Oh no, that’s not even the half of it. The admin for your instance has access to literally anything on their server, including passwords afaik. If you want privacy, this ain’t it chief.
including passwords afaik
Nobody has access to passwords. They have access to password hashes, which are not the same thing. It would be the absolute most half baked of solutions to still be saving passwords in cleartext.
deleted by creator
I don’t know where this myth came from, but you don’t have a right to erase your public posts from there internet under GDPR. See, for example, https://law.stackexchange.com/questions/32361/does-a-user-have-the-right-to-request-their-forum-posts-deleted
If anything, you might have such rights under copyright law, if your posts cover the threshold for copyright. In that case, you can ask server admins to delete them, and they will have to comply. But the request has to reach them (if they’re defederated, the delete button won’t teach them, and you’ll have to contact them separately).
Very bad indeed! This is the beginning of the end for lemmy.
Ps for those who don’t know, copying a deleted comment makes it appear in your pastbin
deleted by creator
That argument doesn’t hold up when actual laws are being violated
deleted by creator
Silver already answered you.

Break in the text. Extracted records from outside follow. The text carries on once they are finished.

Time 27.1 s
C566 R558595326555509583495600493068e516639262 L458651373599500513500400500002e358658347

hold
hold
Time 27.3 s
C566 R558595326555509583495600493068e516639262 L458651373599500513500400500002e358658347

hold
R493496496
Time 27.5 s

The fact that you can’t fathom it is on you
deleted by creator
“You went into the Walmart that steals your liver by choice” 🤓
Whose law?
The GDPR applies to servers running in Europe.

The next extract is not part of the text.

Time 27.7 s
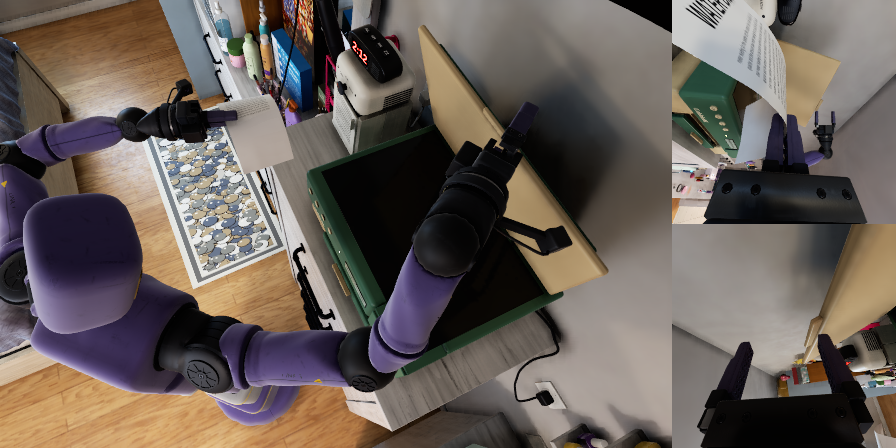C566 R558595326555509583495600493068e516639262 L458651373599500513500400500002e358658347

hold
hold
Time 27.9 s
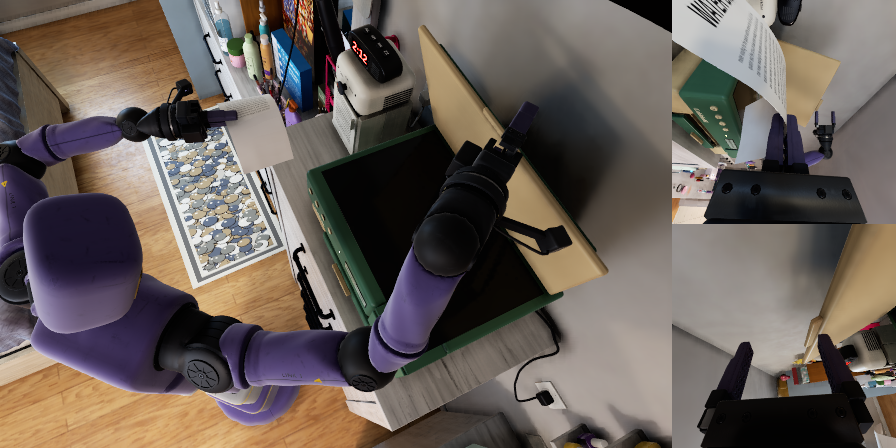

It does not apply to servers running in, say, Canada¹. Or China¹. Or South Africa¹. (If you try to claim European law is extraterritorial to non-European citizens, be prepared for the Nelson Muntz meme.)²
The very nature of the protocol in use makes any content anywhere on the Fediverse, no matter what the software, distributed. (It’s almost like that’s the very point of it! Almost…) And it could well be distributed into a jurisdiction where the GDPR is best used as toilet paper¹. If this bothers you, fuck off back to sites hosted entirely in Europe where the GDPR holds sway.²
Only wait! That’s not true either! Because that other protocol you’re likely to be using—HTTP(S)—also allows anybody who has access to the site from anywhere in the world to store it without being beholden to the GDPR!¹ Oopsie! Better make sure that site blocks any kind of access from outside of the EU as well!²
Only wait! That won’t work either because VPN’s are a thing as well! I can be sitting here in China with my IP address coming at you from, say, the Netherlands. (It doesn’t. It comes at you from the USA 'cause that’s where my Great Firewall-crossing back door is hosted.) And again, any post you make, were I to go to your web site in Europe through my (currently-hypothetical) European VPN endpoint, could be stored and held permanently with the GDPR being able to do precisely a) Fuck and b) All to about it.¹ Because European laws are not, in fact, extraterritorial to non-EU citizens, no matter how much wanking the EU parliament does about it.²
So it sounds like you should just shut off your Internet access. Or, you know, you could post knowing the reality of the world and moderate your content accordingly.
¹ Note: I am emphatically not saying that the GDPR is a bad thing. I think the GDPR’s goals are laudable. It’s just that the GDPR is ludicrous in the face of how literally every piece of technology used in web sites of any kind actually works. It is a regulation that is a nice idea but that has absolutely no meaningful way to get enforced. As the EU will find out over the years. Hopefully not the really hard way.
² Any claim of EU legal extraterritoriality is risible and needs to be rebuffed in the strongest possible way up to and including punching EU politicians who claim it in the face with a spiked gauntlet.
if it was any other social media like reddit doing this, everyone would be up in arms about it. no one is forced to be on reddit either. we’re on lemmy bc we value our privacy (no ads, tracking, etc.) so it should be held to the same standard too and not given a free pass.